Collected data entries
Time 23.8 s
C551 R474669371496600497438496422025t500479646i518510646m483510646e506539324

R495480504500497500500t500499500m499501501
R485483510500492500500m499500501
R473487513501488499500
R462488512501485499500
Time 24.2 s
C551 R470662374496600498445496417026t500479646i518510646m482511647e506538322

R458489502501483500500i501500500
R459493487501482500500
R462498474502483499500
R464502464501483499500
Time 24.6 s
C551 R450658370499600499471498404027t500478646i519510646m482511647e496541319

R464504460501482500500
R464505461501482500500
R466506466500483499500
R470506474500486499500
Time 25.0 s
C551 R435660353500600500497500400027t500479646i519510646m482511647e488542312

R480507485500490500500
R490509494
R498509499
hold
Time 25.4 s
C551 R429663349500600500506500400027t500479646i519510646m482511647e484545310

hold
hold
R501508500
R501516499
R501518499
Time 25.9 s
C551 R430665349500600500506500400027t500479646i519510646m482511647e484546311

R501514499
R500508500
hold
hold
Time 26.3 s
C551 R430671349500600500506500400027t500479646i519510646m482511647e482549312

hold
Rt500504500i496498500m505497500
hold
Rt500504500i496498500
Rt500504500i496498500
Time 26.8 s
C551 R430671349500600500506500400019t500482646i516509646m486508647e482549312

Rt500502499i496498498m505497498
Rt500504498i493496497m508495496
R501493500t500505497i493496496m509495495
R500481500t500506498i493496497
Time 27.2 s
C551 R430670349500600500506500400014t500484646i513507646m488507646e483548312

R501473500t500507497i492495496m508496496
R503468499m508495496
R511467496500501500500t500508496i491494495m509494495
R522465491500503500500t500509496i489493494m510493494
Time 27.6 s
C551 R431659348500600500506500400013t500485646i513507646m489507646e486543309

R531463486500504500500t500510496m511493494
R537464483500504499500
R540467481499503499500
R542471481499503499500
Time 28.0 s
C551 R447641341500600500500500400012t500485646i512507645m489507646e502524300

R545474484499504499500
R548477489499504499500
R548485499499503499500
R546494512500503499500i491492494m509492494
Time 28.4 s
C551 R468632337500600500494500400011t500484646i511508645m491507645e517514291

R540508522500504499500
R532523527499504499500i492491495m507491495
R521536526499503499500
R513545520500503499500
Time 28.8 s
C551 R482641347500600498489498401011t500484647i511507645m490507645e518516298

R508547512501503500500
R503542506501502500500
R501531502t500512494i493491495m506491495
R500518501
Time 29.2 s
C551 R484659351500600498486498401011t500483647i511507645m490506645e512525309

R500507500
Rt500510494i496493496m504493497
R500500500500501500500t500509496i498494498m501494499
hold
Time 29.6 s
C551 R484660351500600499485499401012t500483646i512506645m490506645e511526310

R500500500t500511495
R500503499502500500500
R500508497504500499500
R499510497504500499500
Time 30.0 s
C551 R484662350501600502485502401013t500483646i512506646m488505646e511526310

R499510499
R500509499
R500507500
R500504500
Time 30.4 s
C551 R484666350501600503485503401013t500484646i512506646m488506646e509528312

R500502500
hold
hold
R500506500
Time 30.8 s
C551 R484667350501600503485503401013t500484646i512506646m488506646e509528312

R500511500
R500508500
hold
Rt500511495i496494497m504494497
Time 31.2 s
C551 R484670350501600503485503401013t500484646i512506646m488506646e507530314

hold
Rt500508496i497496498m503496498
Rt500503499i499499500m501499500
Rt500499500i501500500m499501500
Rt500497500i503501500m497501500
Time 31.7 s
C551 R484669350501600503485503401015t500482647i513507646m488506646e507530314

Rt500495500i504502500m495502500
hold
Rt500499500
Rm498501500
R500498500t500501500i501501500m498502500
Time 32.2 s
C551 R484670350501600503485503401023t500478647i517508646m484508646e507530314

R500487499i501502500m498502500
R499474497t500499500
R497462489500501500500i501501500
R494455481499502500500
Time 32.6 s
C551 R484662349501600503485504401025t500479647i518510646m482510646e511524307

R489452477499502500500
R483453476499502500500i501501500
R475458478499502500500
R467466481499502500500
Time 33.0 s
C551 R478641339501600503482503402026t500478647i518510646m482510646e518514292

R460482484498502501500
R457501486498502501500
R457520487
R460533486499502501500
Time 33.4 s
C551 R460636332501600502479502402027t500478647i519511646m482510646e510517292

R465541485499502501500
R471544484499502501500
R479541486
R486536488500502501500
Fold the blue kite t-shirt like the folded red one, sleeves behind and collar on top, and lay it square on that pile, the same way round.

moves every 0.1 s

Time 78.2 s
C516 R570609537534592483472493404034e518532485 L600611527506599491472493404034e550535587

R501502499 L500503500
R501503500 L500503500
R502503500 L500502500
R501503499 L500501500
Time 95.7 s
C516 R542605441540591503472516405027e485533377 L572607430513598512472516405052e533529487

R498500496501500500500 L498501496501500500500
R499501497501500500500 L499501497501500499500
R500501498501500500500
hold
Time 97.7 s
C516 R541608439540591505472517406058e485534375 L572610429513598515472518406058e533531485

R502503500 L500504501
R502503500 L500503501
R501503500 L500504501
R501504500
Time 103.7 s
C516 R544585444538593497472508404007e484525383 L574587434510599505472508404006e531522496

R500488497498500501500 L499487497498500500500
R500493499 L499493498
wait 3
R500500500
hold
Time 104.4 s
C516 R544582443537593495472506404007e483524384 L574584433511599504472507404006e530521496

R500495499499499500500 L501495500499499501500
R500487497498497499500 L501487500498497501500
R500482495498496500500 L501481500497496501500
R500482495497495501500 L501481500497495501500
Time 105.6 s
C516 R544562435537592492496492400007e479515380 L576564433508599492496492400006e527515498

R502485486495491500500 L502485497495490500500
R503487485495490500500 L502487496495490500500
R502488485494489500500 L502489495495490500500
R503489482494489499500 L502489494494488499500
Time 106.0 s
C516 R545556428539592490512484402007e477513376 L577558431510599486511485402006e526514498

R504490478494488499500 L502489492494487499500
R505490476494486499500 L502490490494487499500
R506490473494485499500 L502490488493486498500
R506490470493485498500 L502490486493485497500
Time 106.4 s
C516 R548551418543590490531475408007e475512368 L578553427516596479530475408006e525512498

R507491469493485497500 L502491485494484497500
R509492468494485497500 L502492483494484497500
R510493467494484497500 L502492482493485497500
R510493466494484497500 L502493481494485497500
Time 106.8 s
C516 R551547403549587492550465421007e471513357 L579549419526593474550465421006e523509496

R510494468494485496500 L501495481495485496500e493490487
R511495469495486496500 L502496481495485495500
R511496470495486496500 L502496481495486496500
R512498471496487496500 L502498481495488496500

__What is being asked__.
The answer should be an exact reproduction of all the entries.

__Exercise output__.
Time 23.8 s
C551 R474669371496600497438496422025t500479646i518510646m483510646e506539324

R495480504500497500500t500499500m499501501
R485483510500492500500m499500501
R473487513501488499500
R462488512501485499500
Time 24.2 s
C551 R470662374496600498445496417026t500479646i518510646m482511647e506538322

R458489502501483500500i501500500
R459493487501482500500
R462498474502483499500
R464502464501483499500
Time 24.6 s
C551 R450658370499600499471498404027t500478646i519510646m482511647e496541319

R464504460501482500500
R464505461501482500500
R466506466500483499500
R470506474500486499500
Time 25.0 s
C551 R435660353500600500497500400027t500479646i519510646m482511647e488542312

R480507485500490500500
R490509494
R498509499
hold
Time 25.4 s
C551 R429663349500600500506500400027t500479646i519510646m482511647e484545310

hold
hold
R501508500
R501516499
R501518499
Time 25.9 s
C551 R430665349500600500506500400027t500479646i519510646m482511647e484546311

R501514499
R500508500
hold
hold
Time 26.3 s
C551 R430671349500600500506500400027t500479646i519510646m482511647e482549312

hold
Rt500504500i496498500m505497500
hold
Rt500504500i496498500
Rt500504500i496498500
Time 26.8 s
C551 R430671349500600500506500400019t500482646i516509646m486508647e482549312

Rt500502499i496498498m505497498
Rt500504498i493496497m508495496
R501493500t500505497i493496496m509495495
R500481500t500506498i493496497
Time 27.2 s
C551 R430670349500600500506500400014t500484646i513507646m488507646e483548312

R501473500t500507497i492495496m508496496
R503468499m508495496
R511467496500501500500t500508496i491494495m509494495
R522465491500503500500t500509496i489493494m510493494
Time 27.6 s
C551 R431659348500600500506500400013t500485646i513507646m489507646e486543309

R531463486500504500500t500510496m511493494
R537464483500504499500
R540467481499503499500
R542471481499503499500
Time 28.0 s
C551 R447641341500600500500500400012t500485646i512507645m489507646e502524300

R545474484499504499500
R548477489499504499500
R548485499499503499500
R546494512500503499500i491492494m509492494
Time 28.4 s
C551 R468632337500600500494500400011t500484646i511508645m491507645e517514291

R540508522500504499500
R532523527499504499500i492491495m507491495
R521536526499503499500
R513545520500503499500
Time 28.8 s
C551 R482641347500600498489498401011t500484647i511507645m490507645e518516298

R508547512501503500500
R503542506501502500500
R501531502t500512494i493491495m506491495
R500518501
Time 29.2 s
C551 R484659351500600498486498401011t500483647i511507645m490506645e512525309

R500507500
Rt500510494i496493496m504493497
R500500500500501500500t500509496i498494498m501494499
hold
Time 29.6 s
C551 R484660351500600499485499401012t500483646i512506645m490506645e511526310

R500500500t500511495
R500503499502500500500
R500508497504500499500
R499510497504500499500
Time 30.0 s
C551 R484662350501600502485502401013t500483646i512506646m488505646e511526310

R499510499
R500509499
R500507500
R500504500
Time 30.4 s
C551 R484666350501600503485503401013t500484646i512506646m488506646e509528312

R500502500
hold
hold
R500506500
Time 30.8 s
C551 R484667350501600503485503401013t500484646i512506646m488506646e509528312

R500511500
R500508500
hold
Rt500511495i496494497m504494497
Time 31.2 s
C551 R484670350501600503485503401013t500484646i512506646m488506646e507530314

hold
Rt500508496i497496498m503496498
Rt500503499i499499500m501499500
Rt500499500i501500500m499501500
Rt500497500i503501500m497501500
Time 31.7 s
C551 R484669350501600503485503401015t500482647i513507646m488506646e507530314

Rt500495500i504502500m495502500
hold
Rt500499500
Rm498501500
R500498500t500501500i501501500m498502500
Time 32.2 s
C551 R484670350501600503485503401023t500478647i517508646m484508646e507530314

R500487499i501502500m498502500
R499474497t500499500
R497462489500501500500i501501500
R494455481499502500500
Time 32.6 s
C551 R484662349501600503485504401025t500479647i518510646m482510646e511524307

R489452477499502500500
R483453476499502500500i501501500
R475458478499502500500
R467466481499502500500
Time 33.0 s
C551 R478641339501600503482503402026t500478647i518510646m482510646e518514292

R460482484498502501500
R457501486498502501500
R457520487
R460533486499502501500
Time 33.4 s
C551 R460636332501600502479502402027t500478647i519511646m482510646e510517292

R465541485499502501500
R471544484499502501500
R479541486
R486536488500502501500
Fold the blue kite t-shirt like the folded red one, sleeves behind and collar on top, and lay it square on that pile, the same way round.

moves every 0.1 s

Time 78.2 s
C516 R570609537534592483472493404034e518532485 L600611527506599491472493404034e550535587

R501502499 L500503500
R501503500 L500503500
R502503500 L500502500
R501503499 L500501500
Time 95.7 s
C516 R542605441540591503472516405027e485533377 L572607430513598512472516405052e533529487

R498500496501500500500 L498501496501500500500
R499501497501500500500 L499501497501500499500
R500501498501500500500
hold
Time 97.7 s
C516 R541608439540591505472517406058e485534375 L572610429513598515472518406058e533531485

R502503500 L500504501
R502503500 L500503501
R501503500 L500504501
R501504500
Time 103.7 s
C516 R544585444538593497472508404007e484525383 L574587434510599505472508404006e531522496

R500488497498500501500 L499487497498500500500
R500493499 L499493498
wait 3
R500500500
hold
Time 104.4 s
C516 R544582443537593495472506404007e483524384 L574584433511599504472507404006e530521496

R500495499499499500500 L501495500499499501500
R500487497498497499500 L501487500498497501500
R500482495498496500500 L501481500497496501500
R500482495497495501500 L501481500497495501500
Time 105.6 s
C516 R544562435537592492496492400007e479515380 L576564433508599492496492400006e527515498

R502485486495491500500 L502485497495490500500
R503487485495490500500 L502487496495490500500
R502488485494489500500 L502489495495490500500
R503489482494489499500 L502489494494488499500
Time 106.0 s
C516 R545556428539592490512484402007e477513376 L577558431510599486511485402006e526514498

R504490478494488499500 L502489492494487499500
R505490476494486499500 L502490490494487499500
R506490473494485499500 L502490488493486498500
R506490470493485498500 L502490486493485497500
Time 106.4 s
C516 R548551418543590490531475408007e475512368 L578553427516596479530475408006e525512498

R507491469493485497500 L502491485494484497500
R509492468494485497500 L502492483494484497500
R510493467494484497500 L502492482493485497500
R510493466494484497500 L502493481494485497500
Time 106.8 s
C516 R551547403549587492550465421007e471513357 L579549419526593474550465421006e523509496

R510494468494485496500 L501495481495485496500e493490487
R511495469495486496500 L502496481495485495500
R511496470495486496500 L502496481495486496500
R512498471496487496500 L502498481495488496500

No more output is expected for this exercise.